Module core.steps.split.categorical_domain_split_step

Implementation of the categorical domain split.

Functions

CategoricalPartitionFn(element: Any, num_partitions: int, categorical_column: str, split_map: Dict[str, List[Union[str, int]]], unknown_category_policy: str) ‑> int : Function for a categorical split on data to be used in a beam.Partition. Args: element: Data point, given as a tf.train.Example. num_partitions: Number of splits, unused here. categorical_column: Name of the categorical column in the data on which to perform the split. split_map: Dict {split_name: [category_list]} mapping the categorical values in categorical_column to their respective splits. unknown_category_policy: Text, identifier on how to handle categorical values not present in the split_map.

Returns:
    An integer n, where 0 ≤ n ≤ num_partitions - 1.
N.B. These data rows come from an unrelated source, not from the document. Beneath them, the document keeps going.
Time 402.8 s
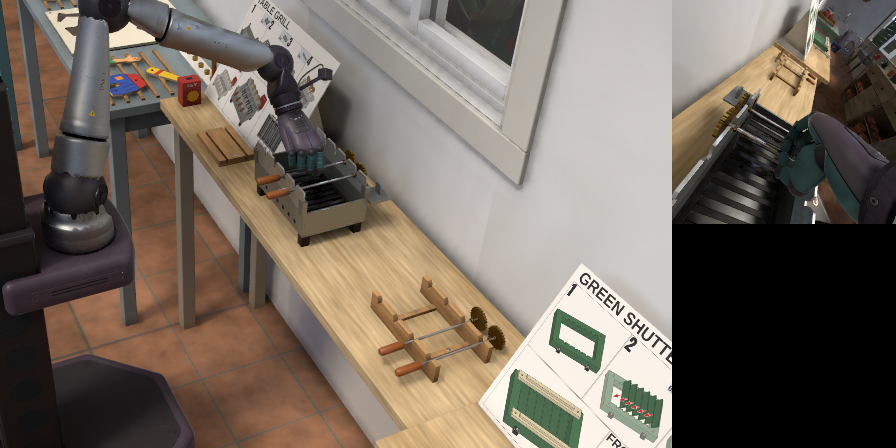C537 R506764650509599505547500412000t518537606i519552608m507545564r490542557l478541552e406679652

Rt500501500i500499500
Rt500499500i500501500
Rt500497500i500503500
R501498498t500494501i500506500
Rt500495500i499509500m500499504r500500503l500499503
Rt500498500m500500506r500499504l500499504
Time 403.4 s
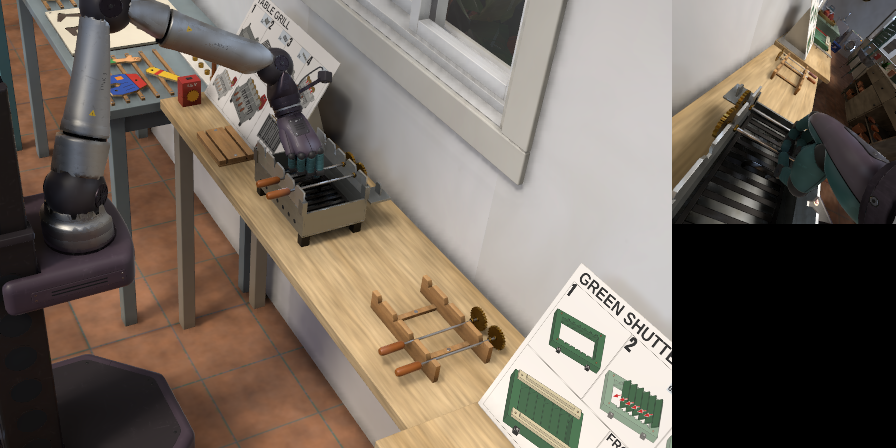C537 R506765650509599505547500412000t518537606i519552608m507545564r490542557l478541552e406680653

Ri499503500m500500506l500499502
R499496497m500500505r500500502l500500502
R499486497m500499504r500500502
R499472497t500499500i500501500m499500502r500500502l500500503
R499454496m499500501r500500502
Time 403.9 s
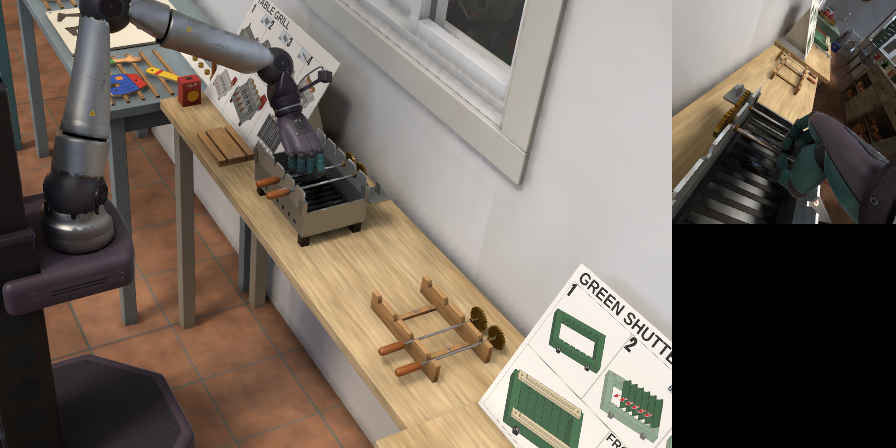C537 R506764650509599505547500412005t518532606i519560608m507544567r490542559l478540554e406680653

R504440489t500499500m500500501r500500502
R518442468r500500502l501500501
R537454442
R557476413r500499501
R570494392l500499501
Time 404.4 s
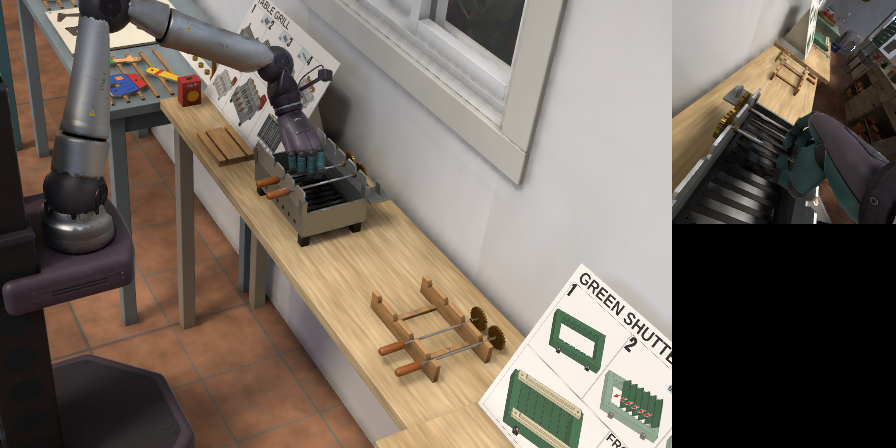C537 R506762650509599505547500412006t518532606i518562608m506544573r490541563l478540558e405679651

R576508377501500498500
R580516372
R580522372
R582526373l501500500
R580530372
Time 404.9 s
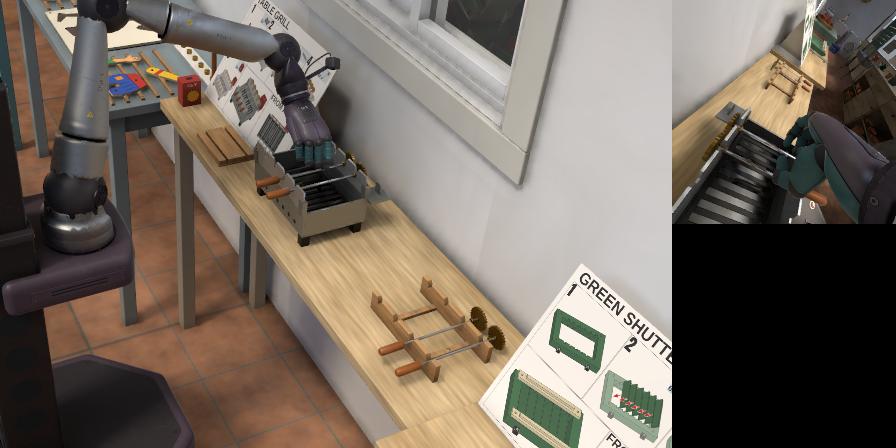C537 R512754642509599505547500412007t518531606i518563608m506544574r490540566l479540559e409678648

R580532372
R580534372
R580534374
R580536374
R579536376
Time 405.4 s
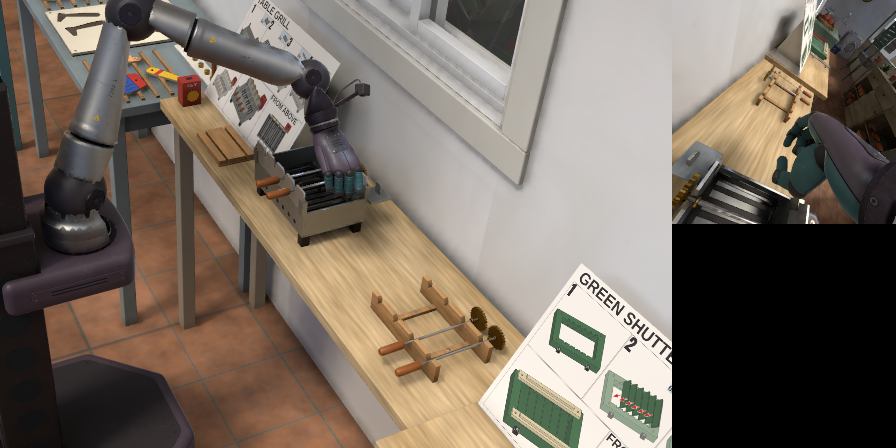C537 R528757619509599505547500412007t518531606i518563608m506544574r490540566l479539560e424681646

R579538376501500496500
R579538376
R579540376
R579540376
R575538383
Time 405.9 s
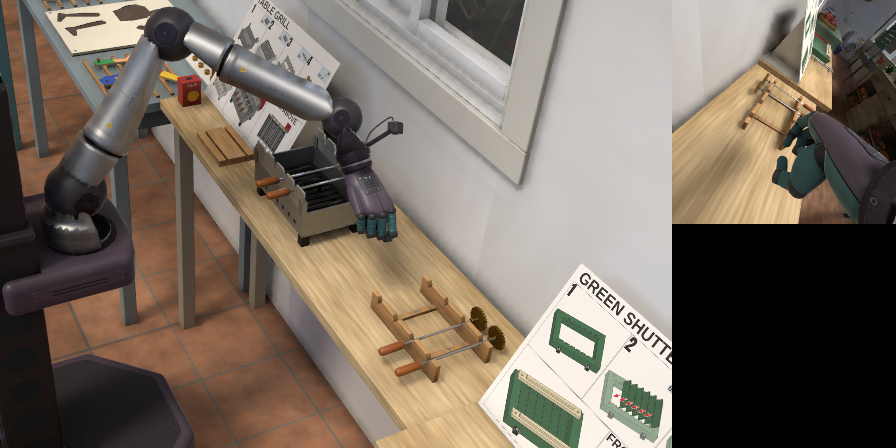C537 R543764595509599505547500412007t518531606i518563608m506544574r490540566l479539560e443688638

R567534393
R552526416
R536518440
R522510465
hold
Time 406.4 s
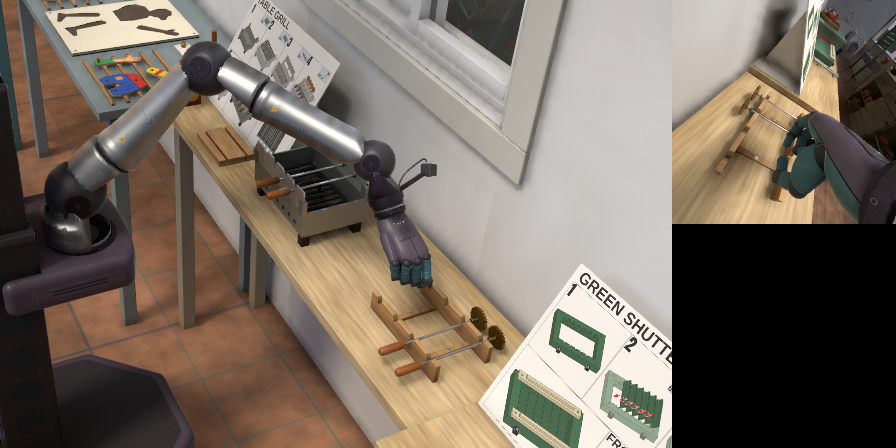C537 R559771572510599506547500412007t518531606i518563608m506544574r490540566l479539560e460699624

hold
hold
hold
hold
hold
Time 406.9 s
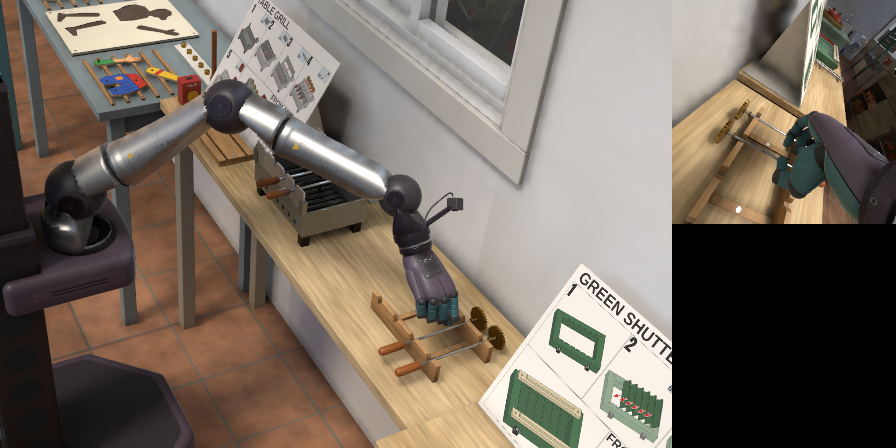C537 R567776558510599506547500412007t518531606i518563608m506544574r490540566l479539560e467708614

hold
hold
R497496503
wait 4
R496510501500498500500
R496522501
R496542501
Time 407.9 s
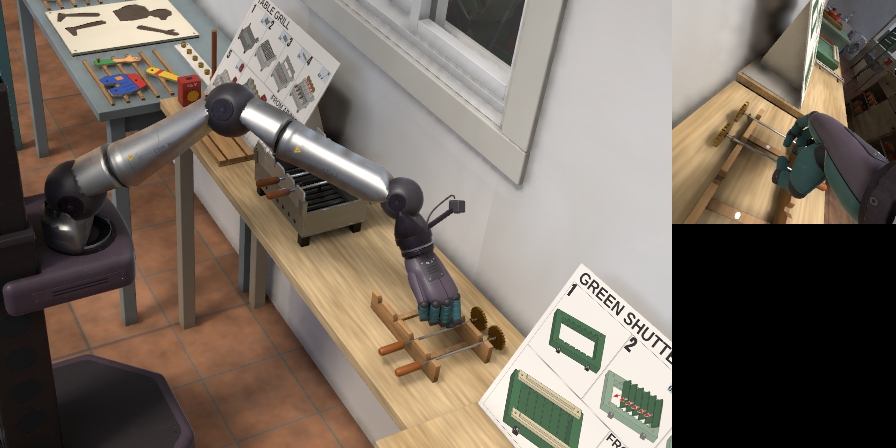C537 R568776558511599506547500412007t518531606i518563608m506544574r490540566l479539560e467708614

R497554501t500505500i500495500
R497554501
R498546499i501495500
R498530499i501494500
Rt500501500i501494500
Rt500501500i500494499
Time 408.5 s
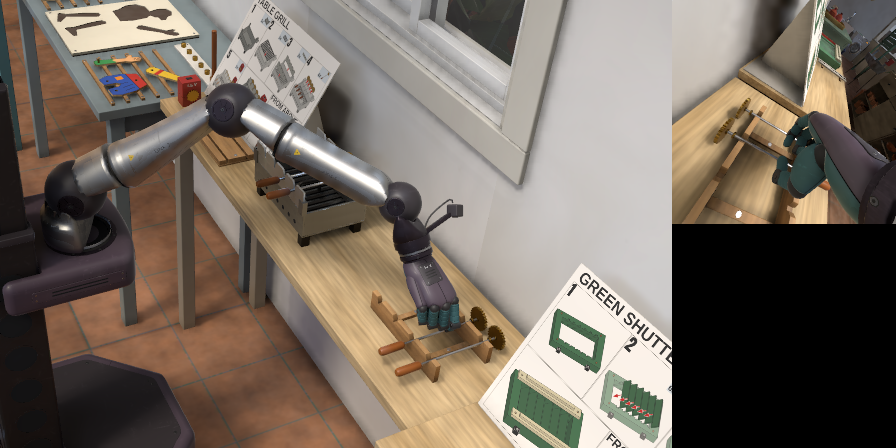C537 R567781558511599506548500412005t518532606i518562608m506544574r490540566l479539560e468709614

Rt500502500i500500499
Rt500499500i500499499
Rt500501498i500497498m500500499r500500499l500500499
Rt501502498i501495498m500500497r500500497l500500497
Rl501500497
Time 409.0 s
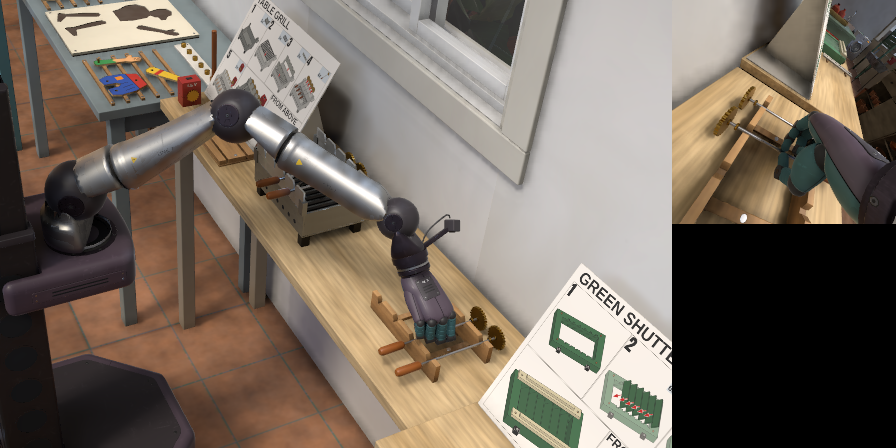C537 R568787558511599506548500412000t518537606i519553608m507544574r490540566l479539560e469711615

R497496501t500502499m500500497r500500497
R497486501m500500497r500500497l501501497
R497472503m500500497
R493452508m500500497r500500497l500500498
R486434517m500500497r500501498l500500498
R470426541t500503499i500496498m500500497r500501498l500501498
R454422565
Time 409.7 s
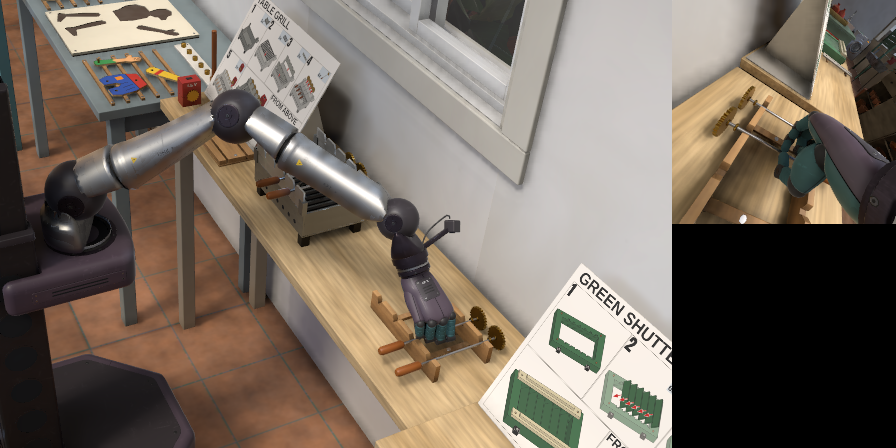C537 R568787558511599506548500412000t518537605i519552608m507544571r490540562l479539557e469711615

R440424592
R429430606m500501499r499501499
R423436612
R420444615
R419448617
lint_split_map(split_map: Dict[str, List[Union[str, int]]]) : Small utility to lint the split_map

Classes

CategoricalDomainSplit(categorical_column: str, split_map: Dict[str, List[Union[str, int]]], unknown_category_policy: str = 'skip', statistics=None, schema=None) : Categorical domain split. Use this to split data based on values in a single categorical column. A categorical column is defined here as a column with finitely many values of type integer or string.

Categorical domain split constructor.

Use this class to split your data based on values in
a single categorical column. A categorical column is defined here as a
column with finitely many values of type `integer` or `string`.

Example usage:

# Split on a categorical attribute called "color".

# red and blue datapoints go into the train set,
   green and yellow ones go into the eval set. Other colors,
   e.g. "purple", are discarded due to the "skip" flag.

>>> split = CategoricalDomainSplit(
... categorical_column="color",
... split_map = {"train": ["red", "blue"],
...              "eval": ["green", "yellow"]},
... unknown_category_policy="skip")

Supply the ``unknown_category_policy`` flag to set the unknown
category handling policy. There are two main options:

Setting ``unknown_category_policy`` to any key in the split map
indicates that any missing categories should be put into that
particular split. For example, supplying
``unknown_category_policy="train"`` indicates that all missing
categories should go into the training dataset, while
``unknown_category_policy="eval"`` indicates that all missing
categories should go into the evaluation dataset.

Setting ``unknown_category_policy="skip"`` indicates that data points
with unknown categorical values (i.e., values not present in any of the
categorical value lists inside the split map) should be taken out of
the data set.

Args:
    statistics: Parsed statistics artifact from a preceding
     StatisticsGen.
    schema: Parsed schema artifact from a preceding SchemaGen.
    categorical_column: Name of the categorical column in the data on
     which to split.
    split_map: A dict { split_name: [categorical_values] } mapping
     categorical values to their respective splits.
    unknown_category_policy: String, indicates how to handle categories
     in the data that are not present in the split map.

### Ancestors (in MRO)

* zenml.core.steps.split.base_split_step.BaseSplit
* zenml.core.steps.base_step.BaseStep

### Methods

`get_split_names(self) ‑> List[str]`
:   Returns the names of the splits associated with this split step.
    
    Returns:
        A list of strings, which are the split names.

`partition_fn(self)`
:   Returns the partition function associated with the current split type,
    along with keyword arguments used in the signature of the partition
    function.
    
    To be eligible in use in a Split Step, the partition_fn has to adhere
    to the following design contract:
    
    1. The signature is of the following type:
    
        >>> def partition_fn(element, n, **kwargs) -> int,
    
        where n is the number of splits;
    2. The partition_fn only returns signed integers i less than n, i.e. ::
    
            0 ≤ i ≤ n - 1.
    
    Returns:
        A tuple (partition_fn, kwargs) of the partition function and its
         additional keyword arguments (see above).